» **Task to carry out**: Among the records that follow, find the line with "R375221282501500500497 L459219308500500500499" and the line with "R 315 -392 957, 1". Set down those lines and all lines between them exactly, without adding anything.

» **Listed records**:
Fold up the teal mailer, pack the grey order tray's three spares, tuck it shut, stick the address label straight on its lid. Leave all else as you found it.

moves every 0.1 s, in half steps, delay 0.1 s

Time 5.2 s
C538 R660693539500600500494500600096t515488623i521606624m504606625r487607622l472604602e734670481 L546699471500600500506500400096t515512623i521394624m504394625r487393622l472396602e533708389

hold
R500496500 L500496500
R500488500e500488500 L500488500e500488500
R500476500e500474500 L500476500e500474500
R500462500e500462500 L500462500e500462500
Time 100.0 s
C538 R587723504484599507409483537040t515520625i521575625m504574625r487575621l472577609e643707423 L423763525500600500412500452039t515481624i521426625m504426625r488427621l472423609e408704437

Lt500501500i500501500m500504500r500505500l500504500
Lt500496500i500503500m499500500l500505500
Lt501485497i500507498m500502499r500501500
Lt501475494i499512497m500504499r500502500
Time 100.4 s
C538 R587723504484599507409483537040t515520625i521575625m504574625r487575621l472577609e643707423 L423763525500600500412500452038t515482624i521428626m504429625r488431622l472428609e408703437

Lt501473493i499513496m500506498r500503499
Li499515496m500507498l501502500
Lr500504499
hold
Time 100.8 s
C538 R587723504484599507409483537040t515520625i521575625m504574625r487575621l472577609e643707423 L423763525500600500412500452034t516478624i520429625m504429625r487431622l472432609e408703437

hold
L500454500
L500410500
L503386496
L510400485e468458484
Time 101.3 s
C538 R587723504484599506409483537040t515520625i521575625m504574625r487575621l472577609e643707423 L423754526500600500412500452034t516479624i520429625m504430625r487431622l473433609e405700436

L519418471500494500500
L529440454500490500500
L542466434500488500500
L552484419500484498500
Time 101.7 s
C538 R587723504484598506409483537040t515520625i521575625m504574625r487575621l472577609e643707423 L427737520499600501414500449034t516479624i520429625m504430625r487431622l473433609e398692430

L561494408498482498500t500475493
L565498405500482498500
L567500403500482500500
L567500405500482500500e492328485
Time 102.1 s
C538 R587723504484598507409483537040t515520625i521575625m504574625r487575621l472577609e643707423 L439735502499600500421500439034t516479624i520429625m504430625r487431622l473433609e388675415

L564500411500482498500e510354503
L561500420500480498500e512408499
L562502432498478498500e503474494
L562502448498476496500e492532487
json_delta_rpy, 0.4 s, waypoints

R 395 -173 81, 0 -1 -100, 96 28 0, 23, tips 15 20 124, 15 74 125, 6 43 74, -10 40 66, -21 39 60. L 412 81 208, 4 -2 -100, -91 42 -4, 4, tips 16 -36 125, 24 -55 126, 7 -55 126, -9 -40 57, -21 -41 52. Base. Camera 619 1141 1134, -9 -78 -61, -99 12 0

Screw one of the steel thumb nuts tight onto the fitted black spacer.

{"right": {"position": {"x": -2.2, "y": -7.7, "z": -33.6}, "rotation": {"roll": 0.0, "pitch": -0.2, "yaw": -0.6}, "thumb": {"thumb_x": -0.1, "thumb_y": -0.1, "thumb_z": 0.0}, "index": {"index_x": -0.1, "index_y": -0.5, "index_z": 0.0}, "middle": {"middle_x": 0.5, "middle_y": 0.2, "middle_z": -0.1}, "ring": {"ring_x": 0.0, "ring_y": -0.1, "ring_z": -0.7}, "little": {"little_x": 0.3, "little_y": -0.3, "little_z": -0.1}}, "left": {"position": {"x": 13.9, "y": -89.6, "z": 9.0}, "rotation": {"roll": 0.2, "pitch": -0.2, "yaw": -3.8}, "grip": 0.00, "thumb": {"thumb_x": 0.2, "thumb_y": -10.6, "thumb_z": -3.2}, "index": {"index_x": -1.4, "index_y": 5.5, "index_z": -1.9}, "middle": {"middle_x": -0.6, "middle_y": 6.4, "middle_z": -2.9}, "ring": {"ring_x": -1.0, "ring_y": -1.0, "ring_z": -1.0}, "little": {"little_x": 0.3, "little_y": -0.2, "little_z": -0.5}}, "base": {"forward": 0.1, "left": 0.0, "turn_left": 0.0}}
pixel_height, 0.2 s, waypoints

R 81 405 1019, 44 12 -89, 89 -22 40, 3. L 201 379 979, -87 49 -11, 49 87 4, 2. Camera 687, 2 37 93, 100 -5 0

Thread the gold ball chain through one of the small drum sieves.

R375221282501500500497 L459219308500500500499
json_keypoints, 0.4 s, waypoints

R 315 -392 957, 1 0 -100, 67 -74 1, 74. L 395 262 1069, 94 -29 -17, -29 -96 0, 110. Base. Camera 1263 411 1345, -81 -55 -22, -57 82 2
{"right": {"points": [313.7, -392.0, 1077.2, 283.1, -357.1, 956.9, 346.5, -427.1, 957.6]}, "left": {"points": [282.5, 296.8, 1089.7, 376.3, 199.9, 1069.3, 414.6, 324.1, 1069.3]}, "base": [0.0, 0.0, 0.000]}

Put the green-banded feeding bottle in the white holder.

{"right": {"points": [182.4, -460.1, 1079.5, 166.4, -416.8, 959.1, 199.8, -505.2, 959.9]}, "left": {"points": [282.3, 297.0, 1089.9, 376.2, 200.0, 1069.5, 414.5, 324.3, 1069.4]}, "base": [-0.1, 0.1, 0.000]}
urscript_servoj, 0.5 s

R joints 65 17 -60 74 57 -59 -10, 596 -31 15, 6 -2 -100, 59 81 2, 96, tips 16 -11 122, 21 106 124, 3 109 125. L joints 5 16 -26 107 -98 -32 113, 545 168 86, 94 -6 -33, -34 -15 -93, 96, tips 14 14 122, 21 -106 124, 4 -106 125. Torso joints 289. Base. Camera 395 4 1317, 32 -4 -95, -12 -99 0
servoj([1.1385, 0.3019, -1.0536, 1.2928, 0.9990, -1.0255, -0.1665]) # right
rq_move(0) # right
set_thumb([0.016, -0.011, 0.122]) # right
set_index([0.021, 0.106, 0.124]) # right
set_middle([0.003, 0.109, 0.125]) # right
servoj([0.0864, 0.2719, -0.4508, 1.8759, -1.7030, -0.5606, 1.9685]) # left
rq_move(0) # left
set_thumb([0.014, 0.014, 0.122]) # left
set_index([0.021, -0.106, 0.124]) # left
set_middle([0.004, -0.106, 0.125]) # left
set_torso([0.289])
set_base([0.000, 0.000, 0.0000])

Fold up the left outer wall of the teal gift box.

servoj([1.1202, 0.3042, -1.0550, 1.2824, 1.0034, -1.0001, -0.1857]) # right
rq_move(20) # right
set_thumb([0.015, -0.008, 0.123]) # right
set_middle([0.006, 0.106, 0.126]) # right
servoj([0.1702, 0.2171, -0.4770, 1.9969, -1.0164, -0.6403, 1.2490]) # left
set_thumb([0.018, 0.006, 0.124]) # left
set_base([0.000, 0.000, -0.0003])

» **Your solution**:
R375221282501500500497 L459219308500500500499
json_keypoints, 0.4 s, waypoints

R 315 -392 957, 1 0 -100, 67 -74 1, 74. L 395 262 1069, 94 -29 -17, -29 -96 0, 110. Base. Camera 1263 411 1345, -81 -55 -22, -57 82 2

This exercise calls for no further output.